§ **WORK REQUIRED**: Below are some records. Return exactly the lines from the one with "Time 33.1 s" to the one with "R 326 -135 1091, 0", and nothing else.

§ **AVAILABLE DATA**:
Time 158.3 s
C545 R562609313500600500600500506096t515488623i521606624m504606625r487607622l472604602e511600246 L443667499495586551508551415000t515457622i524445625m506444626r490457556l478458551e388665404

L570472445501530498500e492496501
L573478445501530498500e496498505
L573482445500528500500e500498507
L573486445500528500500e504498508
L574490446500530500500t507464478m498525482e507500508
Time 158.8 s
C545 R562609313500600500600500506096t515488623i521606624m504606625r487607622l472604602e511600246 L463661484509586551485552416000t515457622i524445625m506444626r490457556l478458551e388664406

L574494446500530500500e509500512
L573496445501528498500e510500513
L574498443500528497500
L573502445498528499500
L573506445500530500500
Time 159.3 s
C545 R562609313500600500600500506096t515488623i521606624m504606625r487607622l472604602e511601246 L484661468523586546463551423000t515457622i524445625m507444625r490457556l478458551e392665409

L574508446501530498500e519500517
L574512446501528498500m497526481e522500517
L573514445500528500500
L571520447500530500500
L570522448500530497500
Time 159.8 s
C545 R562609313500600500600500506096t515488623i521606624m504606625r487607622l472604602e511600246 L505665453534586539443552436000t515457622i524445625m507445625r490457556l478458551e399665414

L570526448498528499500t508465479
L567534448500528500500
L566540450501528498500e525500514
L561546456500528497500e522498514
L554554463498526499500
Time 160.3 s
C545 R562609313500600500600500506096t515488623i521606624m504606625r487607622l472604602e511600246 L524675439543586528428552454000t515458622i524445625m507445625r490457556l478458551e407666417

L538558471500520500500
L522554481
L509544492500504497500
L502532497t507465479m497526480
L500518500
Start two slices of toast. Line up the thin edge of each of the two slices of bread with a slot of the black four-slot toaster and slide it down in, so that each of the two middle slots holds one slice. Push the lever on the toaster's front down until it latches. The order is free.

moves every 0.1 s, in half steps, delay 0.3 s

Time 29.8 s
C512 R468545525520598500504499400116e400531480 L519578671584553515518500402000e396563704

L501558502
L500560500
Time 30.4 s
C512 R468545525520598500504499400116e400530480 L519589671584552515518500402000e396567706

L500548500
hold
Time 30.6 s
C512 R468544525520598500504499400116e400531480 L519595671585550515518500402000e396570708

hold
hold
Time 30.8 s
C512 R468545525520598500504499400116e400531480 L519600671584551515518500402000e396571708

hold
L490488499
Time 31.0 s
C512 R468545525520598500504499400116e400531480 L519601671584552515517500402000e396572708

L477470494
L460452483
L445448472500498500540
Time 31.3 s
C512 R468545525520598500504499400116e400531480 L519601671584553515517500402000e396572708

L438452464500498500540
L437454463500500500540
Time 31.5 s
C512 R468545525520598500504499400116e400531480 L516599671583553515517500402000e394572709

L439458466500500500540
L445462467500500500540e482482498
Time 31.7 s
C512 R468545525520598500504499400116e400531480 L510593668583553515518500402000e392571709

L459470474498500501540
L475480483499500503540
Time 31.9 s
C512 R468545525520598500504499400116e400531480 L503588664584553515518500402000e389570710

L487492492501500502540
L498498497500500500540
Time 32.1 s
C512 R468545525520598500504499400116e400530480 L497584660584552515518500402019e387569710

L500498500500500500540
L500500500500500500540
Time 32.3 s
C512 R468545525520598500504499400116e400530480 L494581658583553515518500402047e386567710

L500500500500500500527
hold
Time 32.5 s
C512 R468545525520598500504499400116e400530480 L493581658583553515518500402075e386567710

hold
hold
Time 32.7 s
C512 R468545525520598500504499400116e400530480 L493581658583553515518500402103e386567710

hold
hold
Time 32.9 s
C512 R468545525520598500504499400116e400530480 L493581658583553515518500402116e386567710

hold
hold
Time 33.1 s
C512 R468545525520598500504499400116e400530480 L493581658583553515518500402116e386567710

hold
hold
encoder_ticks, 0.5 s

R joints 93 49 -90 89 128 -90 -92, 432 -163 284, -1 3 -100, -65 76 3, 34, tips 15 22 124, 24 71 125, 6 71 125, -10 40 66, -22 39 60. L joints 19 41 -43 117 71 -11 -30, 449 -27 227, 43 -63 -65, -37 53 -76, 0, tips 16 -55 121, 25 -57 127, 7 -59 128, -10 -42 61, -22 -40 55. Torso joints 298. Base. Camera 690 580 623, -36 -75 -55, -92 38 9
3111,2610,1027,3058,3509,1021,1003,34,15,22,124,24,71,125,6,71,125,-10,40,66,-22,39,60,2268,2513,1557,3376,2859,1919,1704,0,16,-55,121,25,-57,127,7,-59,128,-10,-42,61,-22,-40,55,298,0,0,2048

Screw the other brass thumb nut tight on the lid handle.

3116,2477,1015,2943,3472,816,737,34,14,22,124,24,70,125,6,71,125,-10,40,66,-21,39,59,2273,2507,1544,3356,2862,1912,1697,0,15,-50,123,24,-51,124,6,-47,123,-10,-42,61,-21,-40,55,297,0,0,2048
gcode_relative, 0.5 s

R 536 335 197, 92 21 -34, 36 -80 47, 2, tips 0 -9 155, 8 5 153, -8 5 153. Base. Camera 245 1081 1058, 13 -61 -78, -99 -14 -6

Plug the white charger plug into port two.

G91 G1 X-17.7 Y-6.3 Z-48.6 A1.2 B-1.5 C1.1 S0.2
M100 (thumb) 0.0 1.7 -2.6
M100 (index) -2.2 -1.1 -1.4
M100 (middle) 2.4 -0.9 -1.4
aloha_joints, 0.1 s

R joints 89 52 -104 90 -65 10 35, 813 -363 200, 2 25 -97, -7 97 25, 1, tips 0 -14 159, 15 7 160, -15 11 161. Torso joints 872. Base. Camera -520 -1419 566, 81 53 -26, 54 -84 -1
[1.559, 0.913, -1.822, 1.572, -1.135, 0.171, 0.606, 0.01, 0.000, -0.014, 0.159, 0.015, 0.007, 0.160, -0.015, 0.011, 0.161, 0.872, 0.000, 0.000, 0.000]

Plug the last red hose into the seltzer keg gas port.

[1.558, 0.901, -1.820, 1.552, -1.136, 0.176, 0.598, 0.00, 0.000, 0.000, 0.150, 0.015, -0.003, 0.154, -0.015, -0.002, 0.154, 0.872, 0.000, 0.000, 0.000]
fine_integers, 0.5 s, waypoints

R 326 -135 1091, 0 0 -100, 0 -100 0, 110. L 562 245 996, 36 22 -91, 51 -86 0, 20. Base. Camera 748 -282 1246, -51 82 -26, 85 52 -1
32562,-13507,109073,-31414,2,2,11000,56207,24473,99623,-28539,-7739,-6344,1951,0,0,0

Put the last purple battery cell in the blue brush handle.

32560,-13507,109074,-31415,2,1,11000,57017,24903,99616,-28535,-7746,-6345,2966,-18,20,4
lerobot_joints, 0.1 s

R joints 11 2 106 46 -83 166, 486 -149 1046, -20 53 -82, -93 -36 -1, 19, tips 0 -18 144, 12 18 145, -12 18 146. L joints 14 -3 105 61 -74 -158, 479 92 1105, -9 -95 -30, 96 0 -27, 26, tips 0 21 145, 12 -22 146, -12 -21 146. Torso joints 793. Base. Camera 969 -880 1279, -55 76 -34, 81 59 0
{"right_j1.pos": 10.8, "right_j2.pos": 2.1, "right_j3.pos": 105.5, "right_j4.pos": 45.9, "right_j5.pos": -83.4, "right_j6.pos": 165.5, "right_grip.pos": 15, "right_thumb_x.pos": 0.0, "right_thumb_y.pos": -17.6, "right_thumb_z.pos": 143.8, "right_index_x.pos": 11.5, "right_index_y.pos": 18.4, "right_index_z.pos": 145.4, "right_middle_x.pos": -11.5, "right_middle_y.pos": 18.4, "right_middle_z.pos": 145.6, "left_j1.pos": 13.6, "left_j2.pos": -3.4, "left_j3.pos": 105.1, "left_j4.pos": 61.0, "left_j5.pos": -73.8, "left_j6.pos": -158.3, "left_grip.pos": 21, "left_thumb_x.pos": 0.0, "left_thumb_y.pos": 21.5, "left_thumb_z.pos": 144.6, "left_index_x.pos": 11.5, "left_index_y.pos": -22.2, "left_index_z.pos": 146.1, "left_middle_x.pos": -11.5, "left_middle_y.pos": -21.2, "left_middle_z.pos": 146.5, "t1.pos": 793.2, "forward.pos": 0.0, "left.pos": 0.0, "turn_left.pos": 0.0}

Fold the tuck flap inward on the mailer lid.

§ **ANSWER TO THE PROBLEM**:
Time 33.1 s
C512 R468545525520598500504499400116e400530480 L493581658583553515518500402116e386567710

hold
hold
encoder_ticks, 0.5 s

R joints 93 49 -90 89 128 -90 -92, 432 -163 284, -1 3 -100, -65 76 3, 34, tips 15 22 124, 24 71 125, 6 71 125, -10 40 66, -22 39 60. L joints 19 41 -43 117 71 -11 -30, 449 -27 227, 43 -63 -65, -37 53 -76, 0, tips 16 -55 121, 25 -57 127, 7 -59 128, -10 -42 61, -22 -40 55. Torso joints 298. Base. Camera 690 580 623, -36 -75 -55, -92 38 9
3111,2610,1027,3058,3509,1021,1003,34,15,22,124,24,71,125,6,71,125,-10,40,66,-22,39,60,2268,2513,1557,3376,2859,1919,1704,0,16,-55,121,25,-57,127,7,-59,128,-10,-42,61,-22,-40,55,298,0,0,2048

Screw the other brass thumb nut tight on the lid handle.

3116,2477,1015,2943,3472,816,737,34,14,22,124,24,70,125,6,71,125,-10,40,66,-21,39,59,2273,2507,1544,3356,2862,1912,1697,0,15,-50,123,24,-51,124,6,-47,123,-10,-42,61,-21,-40,55,297,0,0,2048
gcode_relative, 0.5 s

R 536 335 197, 92 21 -34, 36 -80 47, 2, tips 0 -9 155, 8 5 153, -8 5 153. Base. Camera 245 1081 1058, 13 -61 -78, -99 -14 -6

Plug the white charger plug into port two.

G91 G1 X-17.7 Y-6.3 Z-48.6 A1.2 B-1.5 C1.1 S0.2
M100 (thumb) 0.0 1.7 -2.6
M100 (index) -2.2 -1.1 -1.4
M100 (middle) 2.4 -0.9 -1.4
aloha_joints, 0.1 s

R joints 89 52 -104 90 -65 10 35, 813 -363 200, 2 25 -97, -7 97 25, 1, tips 0 -14 159, 15 7 160, -15 11 161. Torso joints 872. Base. Camera -520 -1419 566, 81 53 -26, 54 -84 -1
[1.559, 0.913, -1.822, 1.572, -1.135, 0.171, 0.606, 0.01, 0.000, -0.014, 0.159, 0.015, 0.007, 0.160, -0.015, 0.011, 0.161, 0.872, 0.000, 0.000, 0.000]

Plug the last red hose into the seltzer keg gas port.

[1.558, 0.901, -1.820, 1.552, -1.136, 0.176, 0.598, 0.00, 0.000, 0.000, 0.150, 0.015, -0.003, 0.154, -0.015, -0.002, 0.154, 0.872, 0.000, 0.000, 0.000]
fine_integers, 0.5 s, waypoints

R 326 -135 1091, 0 0 -100, 0 -100 0, 110. L 562 245 996, 36 22 -91, 51 -86 0, 20. Base. Camera 748 -282 1246, -51 82 -26, 85 52 -1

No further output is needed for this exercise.